A funny thing happened today. Last night (well, more like early this morning but who is even counting anymore) I published the 7th chapter of my current project, Transliterated. Today, two different friends talked to me about how interesting a certain plot point was entirely unprompted. It was one that just kinda came naturally to me when writing and I didn't think twice about until it they highlighted it and got me thinking about how uncommon it really is.
The spoiler-free version of the scenario is that I wrote about an unwilling TF victim, you probably know the type. The hapless human who through no fault of their own (or perhaps some fault) ends up as something else and just has to cope. Usually it becomes the catalyst for a great improvement in their life and all manners of self discovery, even if they're grouchy about it at first.
What I did instead was write about an unwilling TF victim who would have been a willing TF beneficiary in any other story. You also probably know the type. The miserable human who just can't quite get a grip on what's wrong with them, only that they don't feel right in their own skin. Then they get the opportunity to become something else, or else have their subconscious wish granted, and it is a joyous and fulfilling experience for both character and reader.
So what you have is someone who yearns to be something other than human getting the monkey's paw version of that wish. They became something else with no regard to their own wishes or preferences, becoming a creature that in no way resembles their idealized self, but is still so distant from what they knew that they don't have human comforts to cling to either. What does one do in that scenario, when you still don't feel right in your own skin, only it's not your own skin, it's completely foreign on top of it all?
In retrospect, I shouldn't have been surprised that it stuck out to people, given all the fiction in the genre that I have already consumed. But it didn't strike me as weird at all.
Because I'd already lived that.
See, I have a theory about TF fiction, or at least TF fiction written by those with a keen interest in it, rather than stories that simply contain transformation in them towards for other ends. TF fiction is about dysphoria. It is the core of the conflict in most TF stories, if not in plot, then in theming. The mismatch between who you feel you are or what you want to be and your physical body, and all the stress and pain that causes. Oftentimes, TF is the solution to the dysphoria, the means to become who and what you really want to be. Other times, the TF is the cause of the dysphoria, circumstances beyond your control imposing a body upon you that you did not want and do not identify with. But that binary doesn't encompass the entirety of people's experiences, or at least not mine.
To get personal, I started transitioning almost 9 years ago as an AMAB young adult in my early 20's. I'd found an incredibly supportive and affirming community and group of friends, and so I just went for it, because I knew that I was like them, that I didn't feel right with the body I had. And it didn't work. Not the practical parts of transitioning, I got on HRT just fine and it worked wonders for my body, I got people to help me shop for clothes, my therapist was affirming and supportive. No, what I failed to account for was the possibility that binary transition wasn't right for me, because I'd never been exposed to anything other than the stock gender binary. So I transitioned to being fully femme, name, pronouns, and everything. And it nearly destroyed me, because I'd just changed one style of dysphoria for another, but I was so ignorant of what was actually happening that it took a complete breakdown for me to figure it out. Nowadays I've settled in a bizarro limbo somewhere between full detransition and agender and it fits me like a glove, and I don't regret trying to transition at all. But it leaves me with a thought.

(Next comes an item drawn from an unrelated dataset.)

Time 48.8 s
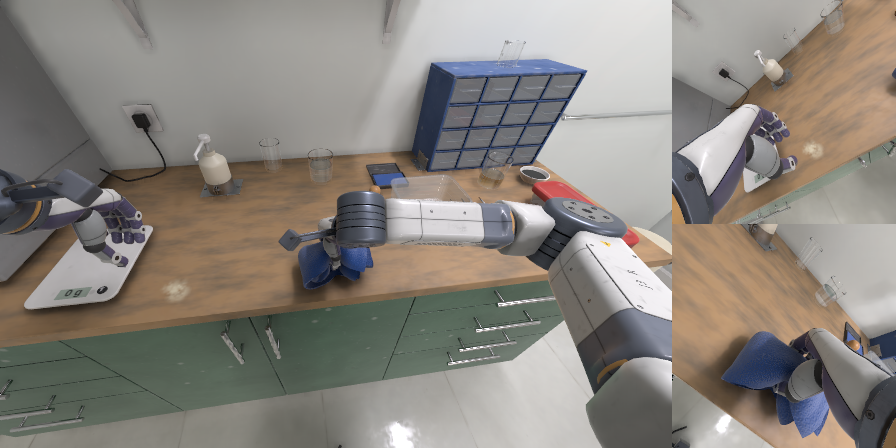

Why does it always work out so cleanly in TF fiction? Either characters are granted exactly what they always wanted, or are ripped from what they were perfectly happy with. I have literally only ever seen one story about someone already dissatisfied with themselves who then gets turned into something that also isn't what they want, but has to make do anyway, and that's Tobias the Red-tailed Hawk from god damned Animorphs, which straddles the line between TF fiction and "fiction containing TF" so evenly that I've always failed to categorize it.
So with that as my primary inspiration, I think the answer is simple. This specific clean binary is universally relatable. Specifically the binary between "wrong body" and "right body". I feel that. Even the shapeshifters who constantly change forms feel that, because they are changing into what feels right at the time, even if the stakes are way, way lower. But my experiences left me craving depictions of not just the messy in-between, but the disaster zig-zag. Getting shunted all the way to what you or others thought would be ideal or "complete," only to have to crawl just as far towards your goal from a direction you were entirely unprepared to come from.
Is it weird? Probably not, relatively speaking. Self-indulgent? Absolutely. But if I don't see it in the world, then I'm just going to have to make it myself. And from the sounds of a few friends, it's an angle that others enjoy contemplating as well. Anyway, this was a random 1:30 AM ramble, but I hope it provides some food for thought. Or at least let people get a better grasp on my perspectives if nothing else.